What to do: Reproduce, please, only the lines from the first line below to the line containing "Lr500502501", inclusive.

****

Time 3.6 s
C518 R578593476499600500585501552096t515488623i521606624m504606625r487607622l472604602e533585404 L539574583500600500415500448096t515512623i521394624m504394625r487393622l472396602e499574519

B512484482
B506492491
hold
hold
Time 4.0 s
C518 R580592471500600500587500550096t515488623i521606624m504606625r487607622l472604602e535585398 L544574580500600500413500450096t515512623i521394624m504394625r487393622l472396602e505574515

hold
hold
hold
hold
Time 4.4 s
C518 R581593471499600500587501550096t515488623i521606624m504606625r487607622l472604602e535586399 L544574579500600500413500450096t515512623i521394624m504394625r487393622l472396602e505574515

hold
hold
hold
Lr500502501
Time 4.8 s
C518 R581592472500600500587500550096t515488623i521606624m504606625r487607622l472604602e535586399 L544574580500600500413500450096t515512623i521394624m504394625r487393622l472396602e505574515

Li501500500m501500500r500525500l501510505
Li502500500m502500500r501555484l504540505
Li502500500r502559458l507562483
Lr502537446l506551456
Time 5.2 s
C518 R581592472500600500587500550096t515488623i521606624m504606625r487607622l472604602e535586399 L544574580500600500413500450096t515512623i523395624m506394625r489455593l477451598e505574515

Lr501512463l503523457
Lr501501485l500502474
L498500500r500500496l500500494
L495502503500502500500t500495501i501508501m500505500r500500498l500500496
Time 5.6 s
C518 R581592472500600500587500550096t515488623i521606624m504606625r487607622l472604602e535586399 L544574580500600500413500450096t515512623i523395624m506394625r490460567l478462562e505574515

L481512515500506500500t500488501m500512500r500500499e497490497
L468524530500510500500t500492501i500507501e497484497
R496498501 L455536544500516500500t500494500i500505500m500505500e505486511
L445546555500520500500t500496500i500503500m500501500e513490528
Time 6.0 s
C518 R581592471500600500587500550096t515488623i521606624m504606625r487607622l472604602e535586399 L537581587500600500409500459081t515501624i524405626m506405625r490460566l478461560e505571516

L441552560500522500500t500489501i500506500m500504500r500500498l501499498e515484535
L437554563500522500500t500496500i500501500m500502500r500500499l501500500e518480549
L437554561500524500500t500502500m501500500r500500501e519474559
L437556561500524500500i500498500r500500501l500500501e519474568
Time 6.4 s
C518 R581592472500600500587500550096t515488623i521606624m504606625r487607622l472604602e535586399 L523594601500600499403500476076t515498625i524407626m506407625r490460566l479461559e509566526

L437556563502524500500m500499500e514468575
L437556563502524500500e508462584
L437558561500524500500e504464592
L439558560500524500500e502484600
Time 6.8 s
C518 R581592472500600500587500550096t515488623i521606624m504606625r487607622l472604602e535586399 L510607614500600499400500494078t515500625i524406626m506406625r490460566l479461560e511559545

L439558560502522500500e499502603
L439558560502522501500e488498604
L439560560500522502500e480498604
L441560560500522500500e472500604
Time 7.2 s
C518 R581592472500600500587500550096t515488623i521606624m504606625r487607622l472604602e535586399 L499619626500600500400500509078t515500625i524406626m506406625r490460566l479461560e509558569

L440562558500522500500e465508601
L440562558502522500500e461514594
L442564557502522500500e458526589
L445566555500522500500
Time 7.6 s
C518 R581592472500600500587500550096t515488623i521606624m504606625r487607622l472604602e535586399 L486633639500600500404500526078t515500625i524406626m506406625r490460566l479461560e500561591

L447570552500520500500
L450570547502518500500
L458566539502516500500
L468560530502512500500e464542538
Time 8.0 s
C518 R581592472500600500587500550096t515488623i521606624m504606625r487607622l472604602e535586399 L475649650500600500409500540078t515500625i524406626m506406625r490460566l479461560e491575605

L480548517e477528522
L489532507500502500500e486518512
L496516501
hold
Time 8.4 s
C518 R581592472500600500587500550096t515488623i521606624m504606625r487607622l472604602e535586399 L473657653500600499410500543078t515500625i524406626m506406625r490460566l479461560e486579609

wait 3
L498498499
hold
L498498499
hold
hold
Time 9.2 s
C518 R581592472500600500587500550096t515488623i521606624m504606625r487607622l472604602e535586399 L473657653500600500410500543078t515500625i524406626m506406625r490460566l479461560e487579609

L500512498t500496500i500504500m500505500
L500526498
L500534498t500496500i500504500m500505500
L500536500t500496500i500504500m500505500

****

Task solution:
Time 3.6 s
C518 R578593476499600500585501552096t515488623i521606624m504606625r487607622l472604602e533585404 L539574583500600500415500448096t515512623i521394624m504394625r487393622l472396602e499574519

B512484482
B506492491
hold
hold
Time 4.0 s
C518 R580592471500600500587500550096t515488623i521606624m504606625r487607622l472604602e535585398 L544574580500600500413500450096t515512623i521394624m504394625r487393622l472396602e505574515

hold
hold
hold
hold
Time 4.4 s
C518 R581593471499600500587501550096t515488623i521606624m504606625r487607622l472604602e535586399 L544574579500600500413500450096t515512623i521394624m504394625r487393622l472396602e505574515

hold
hold
hold
Lr500502501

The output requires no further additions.